‘Non è mai troppo tardi’, un titolo programmatico per i Bisbetica

Non è mai troppo tardi, per un musicista, pubblicare un album con brani propri, e ‘Non è mai troppo tardi’ è il titolo, decisamente programmatico, dei Bisbetica, band sulla breccia da oltre dieci anni, formata da Osvaldo Bianchi, Marco Pizii e Gino Russo. Finalmente una realtà con alle spalle centinaia di concerti e di cover ‘bisbetiche’, dà alla luce il suo primo lavoro inedito, un disco di rock diretto e contraddistinto da vari colori testuali e musicali. Non si tratta però di rock scontato o mainstream, come accade spesso in molti dischi autoprodotti o ancor peggio sostenuti da grosse case discografiche: il lavoro dei Bisbetica è piuttosto originale, insomma c’è poco di “già sentito” o di “è simile a”, anche in virtù delle vaste esperienze musicali di ciascun membro della band.

Le storie scritte e cantate da Bianchi catturano da subito l’attenzione, la sua voce, a volte sussurrata, a volte urlata, riesce a descrivere bene l’atmosfera che caratterizza ogni singolo brano, la metà dei quali è stata scritta assieme agli altri membri della band. La chitarra di Pizii è presente sempre al momento giusto, corposa e gradevole ma mai invadente, a tratti richiama alla mente il sound dei Pearl Jam; il drumming di Russo è preciso e poderoso, spicca nel modo giusto e dà all’album la giusta rotondità. Un mix di suoni ben calibrati e registrati (qua e là compaiono anche un piano e una tromba) che danno un forte impatto già dal primo ascolto. E’ la compattezza dei brani che colpisce subito in “Non è mai troppo tardi”, il suono arriva diretto e le storie raccontate catturano l’immaginazione.

I protagonisti dei singoli brani, oscillando tra nonsense e vita quotidiana, sono a volte soli, altre disperati, infine lucidi nel cogliere i frammenti di quotidianità che gli si pongono davanti. “Ieri ho visto un cane” prende le mosse da scene di un rapporto di coppia e finisce con l’analizzare in modo crudo aspetti della società moderna, “Happy birthday Tetsuya”, parla tristemente di un protagonista “solo nel giorno del suo compleanno, il primo da quando è stato licenziato”. “Romina” cambia registro lirico e musicale, ed è un colpo di rock ben assestato sia alle orecchie che al cervello, con Bianchi che urla di una ragazza che si è svegliata “e niente è come prima”, si è alzata ed ha fatto una rapina. Il sound cambia nuovamente con “Io e Pietro”, storia di gente costretta a scappare clandestinamente, o perché immigrati o perché nei guai con la legge. Si arriva così a “Il montgomery”, una sorta di confessione, forse il pezzo migliore dell’album, che da un intro semi-acustico sfocia in un ritornello micidiale (“Abituatevi all’amore, come fa il mare al sale”).

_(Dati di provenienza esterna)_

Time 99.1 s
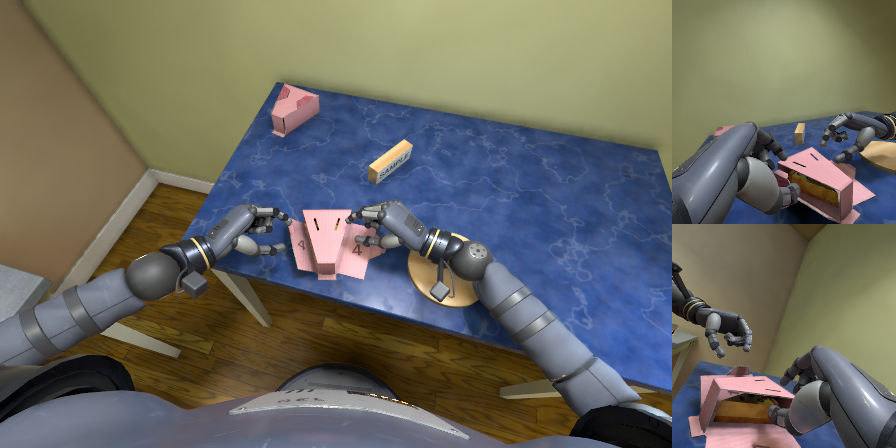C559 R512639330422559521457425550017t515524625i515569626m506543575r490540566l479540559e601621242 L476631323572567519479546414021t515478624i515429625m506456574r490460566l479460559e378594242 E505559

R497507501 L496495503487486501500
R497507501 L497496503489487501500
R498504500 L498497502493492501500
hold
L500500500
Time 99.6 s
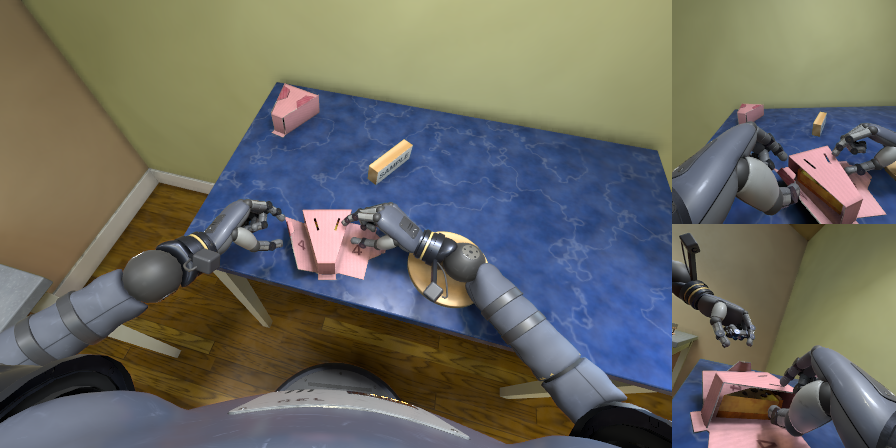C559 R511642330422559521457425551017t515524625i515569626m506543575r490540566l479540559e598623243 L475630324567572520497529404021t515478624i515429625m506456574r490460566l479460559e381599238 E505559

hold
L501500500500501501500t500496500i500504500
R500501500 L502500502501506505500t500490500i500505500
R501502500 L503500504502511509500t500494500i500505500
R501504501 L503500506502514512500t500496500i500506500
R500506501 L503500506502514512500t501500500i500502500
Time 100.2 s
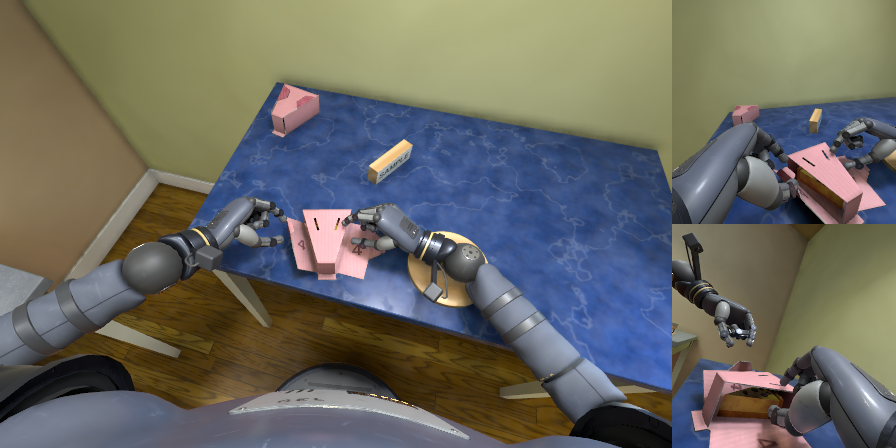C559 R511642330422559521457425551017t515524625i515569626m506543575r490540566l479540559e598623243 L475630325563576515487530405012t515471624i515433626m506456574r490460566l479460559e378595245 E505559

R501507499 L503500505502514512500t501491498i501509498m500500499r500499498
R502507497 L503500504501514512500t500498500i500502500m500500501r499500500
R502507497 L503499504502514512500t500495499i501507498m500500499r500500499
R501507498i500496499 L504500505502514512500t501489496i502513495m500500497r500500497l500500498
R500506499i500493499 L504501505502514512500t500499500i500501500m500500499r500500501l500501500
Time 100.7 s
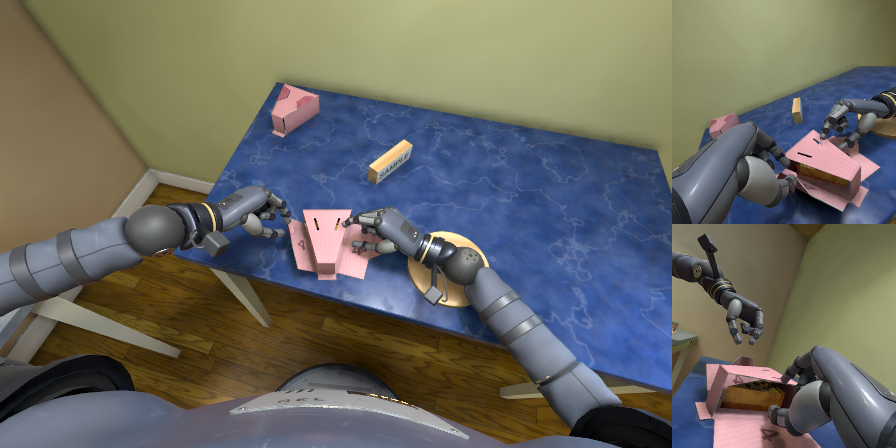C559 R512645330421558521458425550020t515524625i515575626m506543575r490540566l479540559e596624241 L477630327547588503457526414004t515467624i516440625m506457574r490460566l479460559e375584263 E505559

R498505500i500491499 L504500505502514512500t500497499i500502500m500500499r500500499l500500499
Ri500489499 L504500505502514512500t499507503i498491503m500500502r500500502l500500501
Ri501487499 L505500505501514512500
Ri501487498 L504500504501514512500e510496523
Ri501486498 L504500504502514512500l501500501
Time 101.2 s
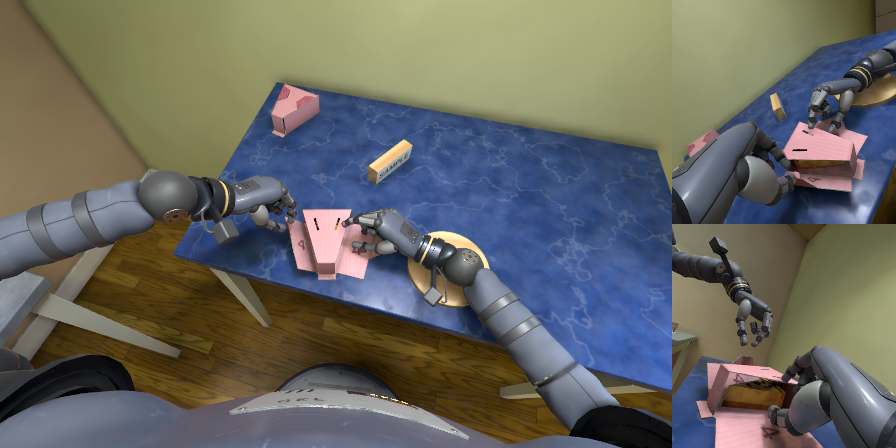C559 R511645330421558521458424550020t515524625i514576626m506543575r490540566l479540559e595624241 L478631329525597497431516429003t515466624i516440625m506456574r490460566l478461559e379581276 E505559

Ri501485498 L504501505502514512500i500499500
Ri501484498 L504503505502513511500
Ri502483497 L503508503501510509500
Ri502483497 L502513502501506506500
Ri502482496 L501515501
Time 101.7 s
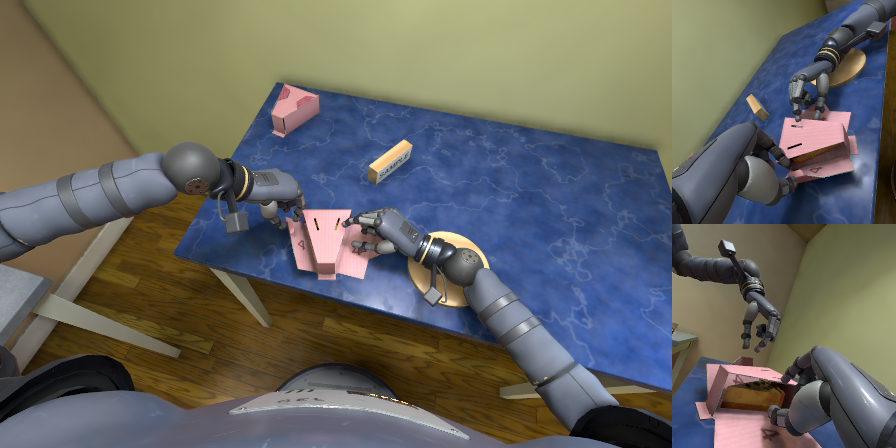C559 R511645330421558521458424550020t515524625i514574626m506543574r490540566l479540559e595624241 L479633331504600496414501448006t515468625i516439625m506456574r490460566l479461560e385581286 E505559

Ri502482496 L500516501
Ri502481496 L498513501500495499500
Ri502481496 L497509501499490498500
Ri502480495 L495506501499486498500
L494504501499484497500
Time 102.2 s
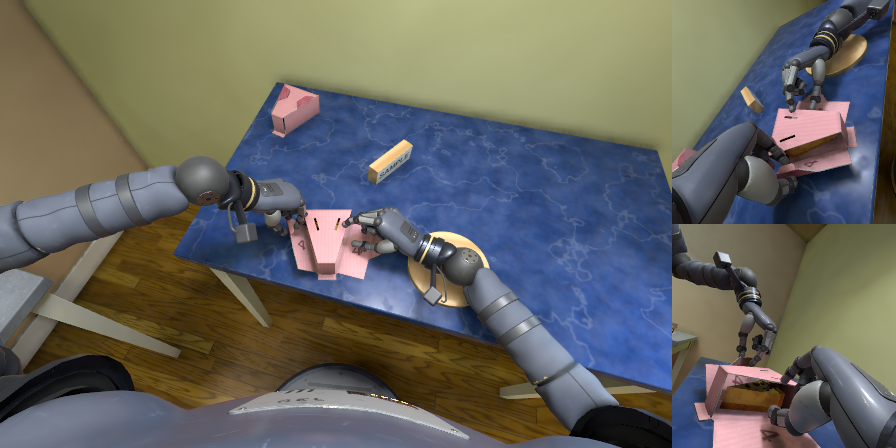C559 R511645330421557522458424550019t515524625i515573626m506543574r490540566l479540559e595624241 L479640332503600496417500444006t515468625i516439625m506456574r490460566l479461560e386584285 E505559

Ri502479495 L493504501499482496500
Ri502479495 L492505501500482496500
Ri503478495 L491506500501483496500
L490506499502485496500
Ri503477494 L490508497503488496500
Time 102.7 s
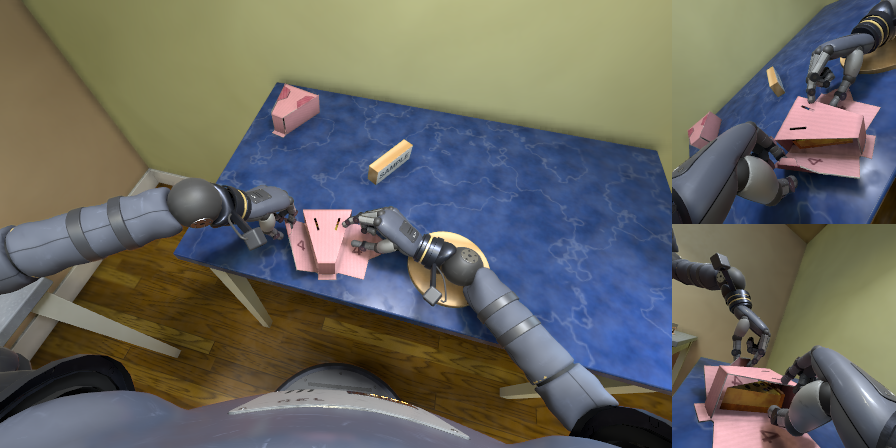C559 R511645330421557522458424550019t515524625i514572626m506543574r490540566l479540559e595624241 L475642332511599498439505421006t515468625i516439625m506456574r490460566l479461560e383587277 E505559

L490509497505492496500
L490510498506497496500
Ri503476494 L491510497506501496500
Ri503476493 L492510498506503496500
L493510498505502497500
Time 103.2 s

Le canzoni dei Bisbetica mescolano, da un lato, il rock ad una sorta di cantautorato molto personale, che a tratti sembra quasi autobiografico, dall’altro inventano soluzioni ritmiche e sonore davanti alle quali è difficile restare fermi e non ballare, come “Supershock banana”, cantata da Pizii. C’è spazio anche per una sorta di divertissement, alla fine del disco, con due brani, “You and me” e “I like a dance”, il primo che sembra fatto apposta per un party, il secondo nato da uno dei tanti soundcheck della band (esilarante tra l’altro l’introduzione, in cui un improbabile e fantomatico dj di “Radio Foca” presenta il gruppo). Il disco è stato prodotto e arrangiato dai Bisbetica, registrato da Enrico Mambella e missato da Fabio Magistrali (già al lavoro con Perturbazione e Marta sui tubi): vale la pena ascoltarlo, ma soprattutto vedere la band in uno dei suoi coinvolgenti live, nei quali stanno attualmente proponendo già nuovi pezzi non inclusi nell’album, e che forse troveranno spazio in futuro. L’impatto è assicurato.